Milligan thought it was possible, and on Nov. 17, 2003, BBN signed the contract with DARPA. The company’s researchers knew that the physics was straightforward. Like supersonic airplanes, bullets create shock waves — mini-sonic booms — as they speed through the air. So if engineers arrange seven microphones like the spines of a sea urchin, a shock wave from a bullet will hit each microphone at a slightly different time, like a wave lapping against different pebbles on a beach. By measuring those time differences, it’s possible to calculate the trajectory.

As it turned out, “it was much harder than we thought it would be,” says Milligan. Not only is the math difficult, but the system also had to work in the cacophony of urban warfare, including echoes from shots — and do it on the move.

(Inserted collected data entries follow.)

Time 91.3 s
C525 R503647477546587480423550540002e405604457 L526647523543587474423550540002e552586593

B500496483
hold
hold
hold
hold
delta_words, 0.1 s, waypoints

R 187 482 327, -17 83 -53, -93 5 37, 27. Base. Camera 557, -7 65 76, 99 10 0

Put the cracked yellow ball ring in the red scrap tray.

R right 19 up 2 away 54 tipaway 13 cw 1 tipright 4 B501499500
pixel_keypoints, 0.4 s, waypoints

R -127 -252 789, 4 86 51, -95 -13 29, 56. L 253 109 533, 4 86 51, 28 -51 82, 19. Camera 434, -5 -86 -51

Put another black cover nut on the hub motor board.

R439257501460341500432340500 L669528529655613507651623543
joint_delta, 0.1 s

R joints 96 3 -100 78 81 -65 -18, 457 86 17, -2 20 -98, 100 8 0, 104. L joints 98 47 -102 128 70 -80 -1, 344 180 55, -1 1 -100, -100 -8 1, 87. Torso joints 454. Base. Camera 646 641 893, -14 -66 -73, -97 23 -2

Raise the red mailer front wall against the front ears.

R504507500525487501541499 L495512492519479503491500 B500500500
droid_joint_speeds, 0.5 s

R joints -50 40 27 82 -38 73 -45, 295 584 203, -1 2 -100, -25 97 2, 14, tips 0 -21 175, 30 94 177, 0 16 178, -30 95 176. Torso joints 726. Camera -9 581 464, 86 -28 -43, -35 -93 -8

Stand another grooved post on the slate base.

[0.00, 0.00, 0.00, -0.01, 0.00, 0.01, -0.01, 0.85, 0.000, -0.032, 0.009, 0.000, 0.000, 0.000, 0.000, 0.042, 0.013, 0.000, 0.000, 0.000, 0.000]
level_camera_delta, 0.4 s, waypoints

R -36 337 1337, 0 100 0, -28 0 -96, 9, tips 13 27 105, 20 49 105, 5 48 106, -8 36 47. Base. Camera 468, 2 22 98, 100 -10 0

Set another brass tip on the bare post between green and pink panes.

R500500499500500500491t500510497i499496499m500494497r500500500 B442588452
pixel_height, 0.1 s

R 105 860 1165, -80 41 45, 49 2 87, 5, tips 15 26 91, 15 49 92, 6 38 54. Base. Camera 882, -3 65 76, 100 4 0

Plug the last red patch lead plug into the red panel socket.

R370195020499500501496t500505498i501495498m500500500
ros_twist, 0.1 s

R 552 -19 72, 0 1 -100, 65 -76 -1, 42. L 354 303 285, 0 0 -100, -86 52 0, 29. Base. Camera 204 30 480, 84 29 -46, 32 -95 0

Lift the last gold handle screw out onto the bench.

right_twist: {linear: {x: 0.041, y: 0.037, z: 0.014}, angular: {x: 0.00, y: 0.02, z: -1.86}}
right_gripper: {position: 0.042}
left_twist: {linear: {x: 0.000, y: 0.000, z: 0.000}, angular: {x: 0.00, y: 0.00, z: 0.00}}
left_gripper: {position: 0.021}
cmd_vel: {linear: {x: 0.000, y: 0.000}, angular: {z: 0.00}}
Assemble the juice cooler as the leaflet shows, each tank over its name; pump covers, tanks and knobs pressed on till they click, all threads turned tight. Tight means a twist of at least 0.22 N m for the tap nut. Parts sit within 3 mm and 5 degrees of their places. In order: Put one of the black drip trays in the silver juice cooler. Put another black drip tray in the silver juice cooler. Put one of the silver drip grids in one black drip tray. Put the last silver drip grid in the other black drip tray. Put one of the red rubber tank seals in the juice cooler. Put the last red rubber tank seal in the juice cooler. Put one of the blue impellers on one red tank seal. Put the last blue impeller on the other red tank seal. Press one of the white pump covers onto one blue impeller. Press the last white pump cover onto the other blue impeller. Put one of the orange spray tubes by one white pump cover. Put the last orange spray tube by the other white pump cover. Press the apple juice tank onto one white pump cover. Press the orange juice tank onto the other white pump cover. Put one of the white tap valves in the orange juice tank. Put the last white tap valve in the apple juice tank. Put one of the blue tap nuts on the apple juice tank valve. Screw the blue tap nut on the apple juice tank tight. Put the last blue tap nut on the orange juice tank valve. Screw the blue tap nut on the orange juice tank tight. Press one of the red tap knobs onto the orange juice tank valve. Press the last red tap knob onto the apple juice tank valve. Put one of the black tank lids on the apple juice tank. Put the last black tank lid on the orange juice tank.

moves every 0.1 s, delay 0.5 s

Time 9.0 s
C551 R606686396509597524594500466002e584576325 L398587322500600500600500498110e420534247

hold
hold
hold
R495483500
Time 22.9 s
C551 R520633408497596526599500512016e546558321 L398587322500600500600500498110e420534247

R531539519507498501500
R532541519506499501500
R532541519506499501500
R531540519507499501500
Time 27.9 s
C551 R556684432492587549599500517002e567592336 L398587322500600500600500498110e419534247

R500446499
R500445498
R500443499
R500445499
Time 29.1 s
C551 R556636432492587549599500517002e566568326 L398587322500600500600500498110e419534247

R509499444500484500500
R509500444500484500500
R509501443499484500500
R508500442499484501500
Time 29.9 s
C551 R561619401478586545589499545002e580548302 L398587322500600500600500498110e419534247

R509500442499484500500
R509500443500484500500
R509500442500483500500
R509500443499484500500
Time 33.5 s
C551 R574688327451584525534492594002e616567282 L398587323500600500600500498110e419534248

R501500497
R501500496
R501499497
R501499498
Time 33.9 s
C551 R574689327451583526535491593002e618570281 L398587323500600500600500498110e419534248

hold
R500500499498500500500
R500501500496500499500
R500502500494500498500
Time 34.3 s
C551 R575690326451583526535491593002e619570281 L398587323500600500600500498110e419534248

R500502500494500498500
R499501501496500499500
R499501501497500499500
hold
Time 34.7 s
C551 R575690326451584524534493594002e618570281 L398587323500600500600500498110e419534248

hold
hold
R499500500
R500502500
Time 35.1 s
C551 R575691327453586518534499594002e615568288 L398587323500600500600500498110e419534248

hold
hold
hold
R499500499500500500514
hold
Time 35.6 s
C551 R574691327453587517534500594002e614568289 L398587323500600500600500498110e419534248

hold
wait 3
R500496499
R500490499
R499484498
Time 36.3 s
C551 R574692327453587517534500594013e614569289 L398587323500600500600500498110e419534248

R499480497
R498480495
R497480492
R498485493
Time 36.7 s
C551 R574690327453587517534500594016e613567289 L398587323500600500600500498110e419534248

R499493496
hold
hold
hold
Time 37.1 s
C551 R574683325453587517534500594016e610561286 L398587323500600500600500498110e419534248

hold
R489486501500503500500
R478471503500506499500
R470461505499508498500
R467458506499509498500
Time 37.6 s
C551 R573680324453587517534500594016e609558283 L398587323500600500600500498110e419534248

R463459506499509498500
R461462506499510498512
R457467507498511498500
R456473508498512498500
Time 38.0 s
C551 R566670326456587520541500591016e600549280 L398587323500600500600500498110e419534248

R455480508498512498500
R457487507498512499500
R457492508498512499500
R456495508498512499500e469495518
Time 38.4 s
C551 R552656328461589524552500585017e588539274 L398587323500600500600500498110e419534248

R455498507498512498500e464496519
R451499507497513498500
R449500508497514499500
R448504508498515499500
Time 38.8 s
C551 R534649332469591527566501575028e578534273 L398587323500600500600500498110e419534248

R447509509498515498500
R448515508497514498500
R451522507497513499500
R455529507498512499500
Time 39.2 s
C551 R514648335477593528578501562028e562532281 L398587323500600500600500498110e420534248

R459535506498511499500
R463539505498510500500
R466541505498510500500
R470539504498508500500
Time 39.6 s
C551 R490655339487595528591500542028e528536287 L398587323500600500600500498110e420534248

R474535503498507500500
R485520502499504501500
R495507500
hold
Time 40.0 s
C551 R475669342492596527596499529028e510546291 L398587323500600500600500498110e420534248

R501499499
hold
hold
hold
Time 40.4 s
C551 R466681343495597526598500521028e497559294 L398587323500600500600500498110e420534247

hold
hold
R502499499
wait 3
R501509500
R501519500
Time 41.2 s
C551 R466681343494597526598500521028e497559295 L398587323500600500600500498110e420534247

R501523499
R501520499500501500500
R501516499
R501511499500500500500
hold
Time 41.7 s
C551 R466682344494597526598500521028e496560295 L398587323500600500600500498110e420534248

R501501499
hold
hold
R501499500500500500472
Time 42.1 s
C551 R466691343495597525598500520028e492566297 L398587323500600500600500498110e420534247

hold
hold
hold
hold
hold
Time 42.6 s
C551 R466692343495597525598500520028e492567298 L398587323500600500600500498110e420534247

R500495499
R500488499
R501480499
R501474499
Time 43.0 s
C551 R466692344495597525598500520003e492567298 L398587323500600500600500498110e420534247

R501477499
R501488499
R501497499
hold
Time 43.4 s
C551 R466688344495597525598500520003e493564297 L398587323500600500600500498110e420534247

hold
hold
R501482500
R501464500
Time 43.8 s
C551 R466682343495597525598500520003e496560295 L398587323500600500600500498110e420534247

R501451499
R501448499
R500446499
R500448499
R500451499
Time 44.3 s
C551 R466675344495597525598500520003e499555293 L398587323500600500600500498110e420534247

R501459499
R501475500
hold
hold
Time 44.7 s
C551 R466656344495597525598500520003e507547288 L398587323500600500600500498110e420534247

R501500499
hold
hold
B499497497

This story is fine as far as it goes, but as GA afficianadoes well know, the BBN effort was supported by a crack team of card-carrying genetic algorithmists. An article written by BBNers Hussain, Montana, Brinn & Cerys entitled Genetic algorithms for UGV navigation, sniper fire localization, and unit of action fuel distribution was presented last June at GECCO 2004 at the Workshop on Military and Security Applications of Evolutionary Computation (MSAEC-2004). The paper details the development of Boomerang and other GA-based military-security applications. These efforts are the result of longstanding GA work at BBN initiated by Dave Davis (now of NuTech Solutions) and carried on by Dave Montana and other hardworking GA types. It is difficult enough working in the obscure vineyards of GAs and EC, but when a group used to toiling in obscurity does something deserving of national recognition, it would be nice if the mainstream business press would get the story right and at least mention the names of the people who really got the job done.

This year’s Genetic and Evolutionary Computation Conference (GECCO-2005) is 25-29 June 2005 in Washington DC. This year’s Military and Security Applications of Evolutionary Computation Workshop (MSAEC-2005) is held at GECCO-2005 on Saturday, June 25, 2005.